Aggiungo soltanto che i costanti ricorsi, negli scritti del Riformatore, al posto e al ruolo della Parola nel sacramento del battesimo non possono che essere compresi in questa stessa ottica.

5. La centralità sacramentale del battesimo

Alla luce di quanto detto, si può capire bene il perché della centralità del battesimo per la vita cristiana, ribadita costantemente da Lutero. Centralità dettata anzitutto dal fatto che si tratta di uno dei «due sacramenti istituiti da Cristo».52 Il battesimo -- spiega Lutero -- «è una realtà divina, non escogitata e inventata dagli uomini»; esso, insomma, «non è un giochetto umano, bensì è stato istituito da Dio stesso».53 All'origine della sua istituzione stanno la volontà e il comando del Signore, e perciò la Sua stessa Parola, esattamente come nel caso dell'istituzione del "Santo Sacramento dell'altare". Ciò spiega perché Lutero, in Von den Konziliis und Kirchen, dopo aver definito la Parola di Dio «la vera reliquia, la vera unzione, che unge per la vita eterna»,54 indica come "preziosa reliquia" anche -- e soltanto -- il battesimo e il sacramento dell'altare (la Cena). Allo stesso tempo attribuisce al battesimo la stessa importanza ecclesiale, ossia lo stesso intimo nesso con la communio sanctorum, che possiedono la Parola e il sacramento dell'altare. Infatti, se il popolo santo -- che agli occhi del mondo è ignoto, absconditus55 -- «si può riconoscere per il fatto che ha la santa Parola di Dio», allora esso si può riconoscere anche «dal santo sacramento del battesimo, quando viene insegnato, creduto e amministrato rettamente, nel modo stabilito da Cristo».56 Si capisce; se insegnato, creduto e amministrato rettamente, il battesimo è ciò che deve essere: strumento dell'opera creatrice e salvifica di Dio per mezzo della Sua Parola incarnata e predicata. Di conseguenza risulta evidente perché, a causa del forte nesso di questo sacramento con l'opera creatrice e salvifica di Dio in Cristo per mezzo dello Spirito Santo -- la giustificazione per fede -, Lutero riconosca la straordinaria unicità e centralità del battesimo nei confronti di quelli che, nella Chiesa cattolico-romana, venivano e vengono tuttora chiamati "sacramenti". Il caso del sacramento della penitenza57 ne è una lampante conferma.

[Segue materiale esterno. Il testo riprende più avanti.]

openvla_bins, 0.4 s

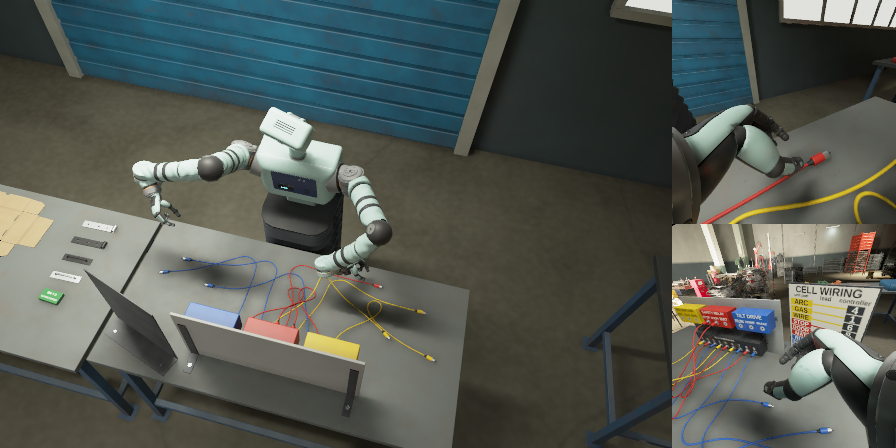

Riferendosi alla penitenza, nel Größer Katechismus Lutero subordina tale sacramento direttamente al battesimo, essendo convinto che questo secondo, «sia con la sua efficacia sia col suo significato», include in sé il primo: perché la penitenza, «propriamente, non è altro che il battesimo».58 Il motivo di tale inclusione è chiaro: dato che la penitenza sta nell'«attaccare, con serietà, l'uomo vecchio ed entrare in una nuova vita», per viverla bisogna percorrere lo stesso cammino tracciato già dal battesimo che «non solo rappresenta simbolicamente questa nuova vita, ma anche la compie, la comincia e la prosegue».59 Per questo si può e si deve ribadire che «il battesimo sussiste sempre e, se anche qualcuno cade e pecca, possiamo comunque ricorrervi, onde sottomettere nuovamente l'uomo vecchio».60 Ed è proprio questa sussistenza che non è più necessario ricevere un altro battesimo: infatti, quanto all'efficacia e al significato, «c'è solo un unico battesimo».61 Dunque, la penitenza «non è altro che un convertirsi e un entrare di nuovo nel battesimo»;62 tramite essa, cioè, «si rinnova e si persegue nuovamente quanto prima si era iniziato e che, tuttavia, si era abbandonato».63

Una simile centralità del battesimo si nota anche nei confronti di un altro "sacramento": la confermazione, appartenente nella tradizione cattolico-romana ai sacramenti dell'iniziazione cristiana. Com'è noto, Lutero parla della cresima nel De captivitate, rilevando la mancanza di riferimenti ad essa nella Scrittura. Il che lo porta a concludere: «Noi, al contrario, ricerchiamo i sacramenti che sono stati istituiti per volontà divina e non troviamo alcun motivo per comprendervi la confermazione».64 Di conseguenza, egli insiste perché la confermazione venga considerata «come un rito ecclesiastico o una cerimonia sacramentale, simile alle altre per la consacrazione dell'acqua e di altre cose».65 Un rito che non può essere paragonato ad altri sacramenti, dato che non poggia sulla promessa della Parola di Dio e su un comando del Signore, ma che ha una sua importanza grazie all'orientamento al sacramento del battesimo: al suo significato e alla sua ininterrotta attuazione.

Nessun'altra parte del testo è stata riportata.